La resténose par hyperplasie myo-intimale reste une préoccupation après endartériectomie carotidienne. Elle survient dans environ 6% des cas. Plusieurs facteurs de risque de resténose ont déjà été identifiés comme le tabac, HTA, sexe féminin, diabète, dyslipidémie ou le faible diamètre carotidien. L’objectif principal de cette étude prospective multicentrique était de déterminer si les caractéristiques techniques de la technique d’éversion ont une influence sur le taux de resténose à 1 an. Nous avons inclus, entre septembre 2021 et novembre 2022, tous les patients opérés d’une endartériectomie carotidienne par éversion dans 8 hôpitaux français. Ont été recueillies les données démographiques, indications opératoires et caractéristiques techniques des endartériectomies réalisées. Celles-ci étaient définies par le caractère circonférentiel sur le bulbe carotidien selon 3 types (TREC A, B ou C), la longueur et la profondeur de l’endartériectomie selon les comptes rendus anatomopathologiques. Ont été recueillies les complications post-opératoires et doppler à 3 mois et à 1 an pour quantifier les resténoses. Les résultats sont présentés en moyennes et écart-types, un test de Student a été utilisé avec p<0,05 comme seuil de significativité. Les taux de resténose selon que l’intervention est conduite avec la méthode TREC A, B et C sont respectivement 4.4%, 8.8%, 8.5%. Nous n’avons pas retrouvé de différence significative entre les taux de resténose A/B et B/C. On montre une différence significative entre les taux de resténose des groupes A et C. La longueur moyenne d’endartériectomie était de 24.8mm (+/-9). Les taux de resténose dans les groupes de longueur inférieure et supérieure à la médiane ont été calculés et leurs comparaisons ne montrent pas de différence significative. La profondeur moyenne d’endartériectomie était de 7 +/- 3 couches de CML. Les taux de resténoses dans les groupes de profondeur inférieure et supérieure à la médiane ont été calculés. Leurs comparaisons ne montrent pas de différence significative. Les données préliminaires à 3 mois montrent qu’une endartériectomie de type TREC C expose le patient à un risque accrue de resténose comparé au TREC A. Nous n’avons pas pu montrer dans cette étude l’impact de la longueur et profondeur de l’endartériectomie sur la survenue d’une resténose.

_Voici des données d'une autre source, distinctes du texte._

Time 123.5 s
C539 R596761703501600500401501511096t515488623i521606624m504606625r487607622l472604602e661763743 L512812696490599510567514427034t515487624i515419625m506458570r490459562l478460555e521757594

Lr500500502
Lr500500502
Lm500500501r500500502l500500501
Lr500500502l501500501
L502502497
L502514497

Restenosis due to myo-intimal hyperplasia remains a concern after carotid endarterectomy. It occurs in around 6% of cases. Several risk factors for restenosis have already been identified, such as smoking, hypertension, female gender, diabetes, dyslipidemia and small carotid diameter. The main objective of this prospective multicenter study was to determine whether the technical characteristics of the eversion technique have an influence on the rate of restenosis at 1 year. Between September 2021 and November 2022, we included all patients undergoing carotid endarterectomy by eversion in 8 French hospitals. Demographic data, operative indications and technical characteristics of the endarterectomies performed were collected. These were defined by the circumferential nature of the carotid bulb according to 3 types (TREC A, B or C), and the length and depth of the endarterectomy according to anatomopathological reports. Post-operative complications were collected as much as doppler ultrasonography at three months and 1 year to quantify restenosis. Results are presented as means and standard deviations, and a Student's test was used with p<0.05 as the significance threshold.

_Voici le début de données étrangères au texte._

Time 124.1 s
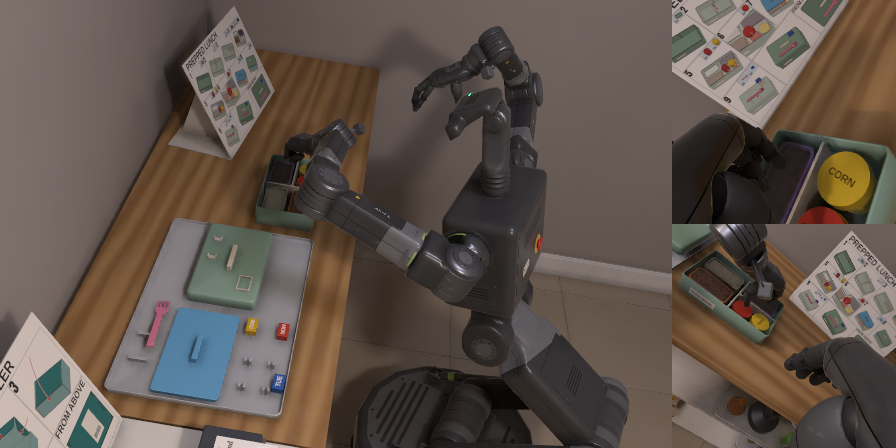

Restenosis rates for TREC A, B and C were 4.4%, 8.8% and 8.5% respectively. We found no significant difference between A/B and B/C restenosis rates. There was a significant difference between the restenosis rates of groups A and C. The mean endarterectomy length was 24.8mm (+/-9). Restenosis rates in groups with lengths below and above the median were calculated, and their comparisons showed no significant difference. The mean depth of endarterectomy was 7 +/- 3 layers of CML. Restenosis rates were calculated for groups with depths below and above the median. Their comparisons showed no significant difference. Preliminary data at 3 months show that TREC C endarterectomy exposes the patient to an increased risk of restenosis compared with TREC A. In this study, we were unable to show the impact of endarterectomy length and depth on the occurrence of restenosis.